ALL OF MY ATTEMPTS TO HELP TREY HAD BEEN FRUITLESS.
No one understood, especially the doctors and counsellors, that Trey never wanted help. He didn't feel the need to survive and didn't care about death. He was ruining his life, but that didn't concern him. For years, I painfully watched him, with a mother's sorrowful heart, turn to the world of drugs. He believed that he would never achieve the success he hungered for without them and dismissed the idea of overdose because it couldn't happen to him.

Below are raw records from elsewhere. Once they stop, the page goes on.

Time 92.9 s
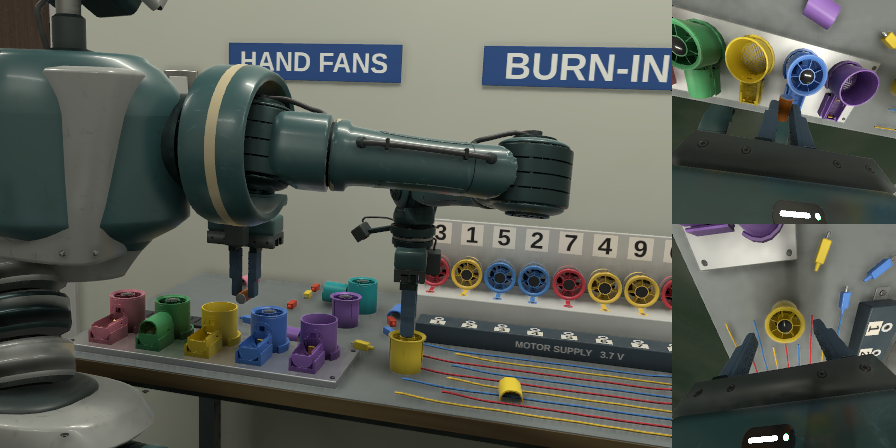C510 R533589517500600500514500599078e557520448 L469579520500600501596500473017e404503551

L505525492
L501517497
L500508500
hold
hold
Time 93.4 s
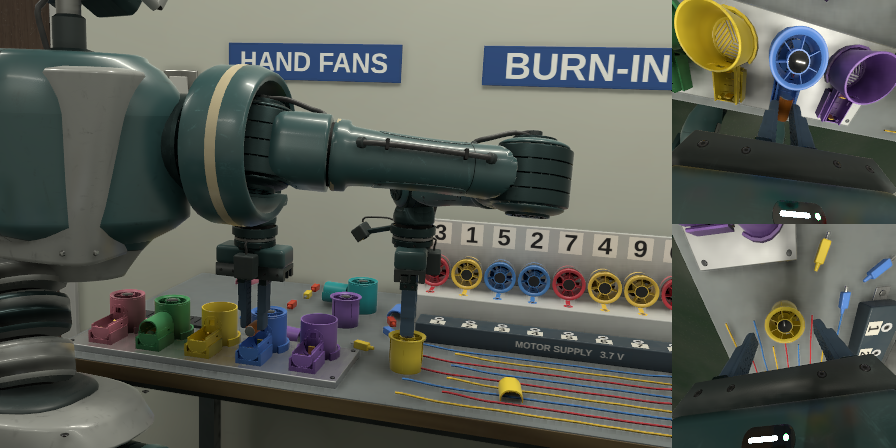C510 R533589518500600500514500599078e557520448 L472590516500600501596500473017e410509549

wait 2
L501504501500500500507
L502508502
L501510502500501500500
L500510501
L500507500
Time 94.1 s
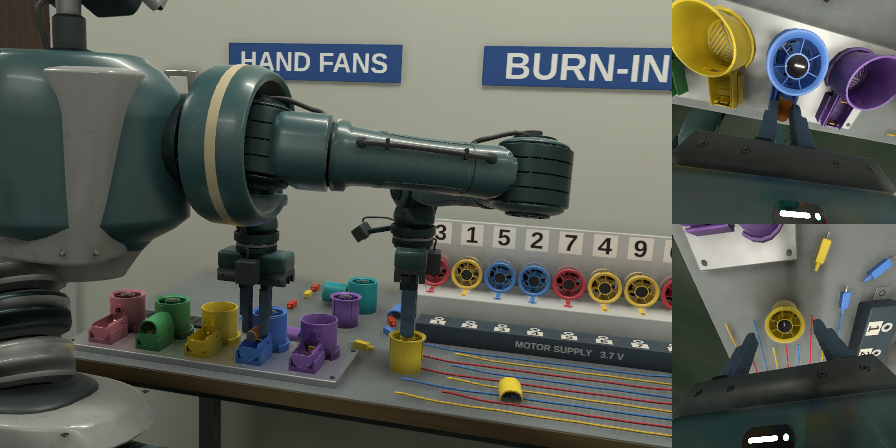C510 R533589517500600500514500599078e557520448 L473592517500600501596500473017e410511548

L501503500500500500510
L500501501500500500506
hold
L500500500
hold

His intense belief brought ever-changing hazy green eyes, wild with a fierce craving for more creativity. I could hope that the day I dreaded would not come, but it did. Trey's insatiable drug habit abruptly ended when he overdosed, died, and survived, leading us down a long and eventful path.

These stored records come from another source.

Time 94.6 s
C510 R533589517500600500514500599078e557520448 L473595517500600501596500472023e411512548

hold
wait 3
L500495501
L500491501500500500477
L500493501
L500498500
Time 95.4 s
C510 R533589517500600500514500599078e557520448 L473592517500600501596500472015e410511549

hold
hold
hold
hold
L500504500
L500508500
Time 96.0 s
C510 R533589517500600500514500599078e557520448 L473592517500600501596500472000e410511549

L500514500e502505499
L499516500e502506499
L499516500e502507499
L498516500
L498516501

With little hope and many doctor's doubts, I started the journey to defy all odds. A journal and pen were all that I needed, as I found time to write every day. The words "He's getting better" were written repeatedly in different words but with the same meaning. I couldn't give up, so I sat beside him and wrote. I clung to the words like a warrior to his sword as I watched my now "CLEAN" son relearn all he knew before the overdose, and with hope in my heart, I pleaded that no one else would experience what I had.
I found myself becoming a doctor, a researcher, a believer, a hoper, and a never give-upper. I knew my son had three essential things to recover fully, MOTIVATION, HUMOR AND FAMILY SUPPORT, as I put all three into play.
Trey became a warrior too. He couldn't give up. After all, he was on a mission, A MISSION TO HAVE THE LIFE THAT HE WAS BORN TO HAVE.
The memories will live inside me forever, but the words I wrote in the journal are in the hope that I never hear another mother cry.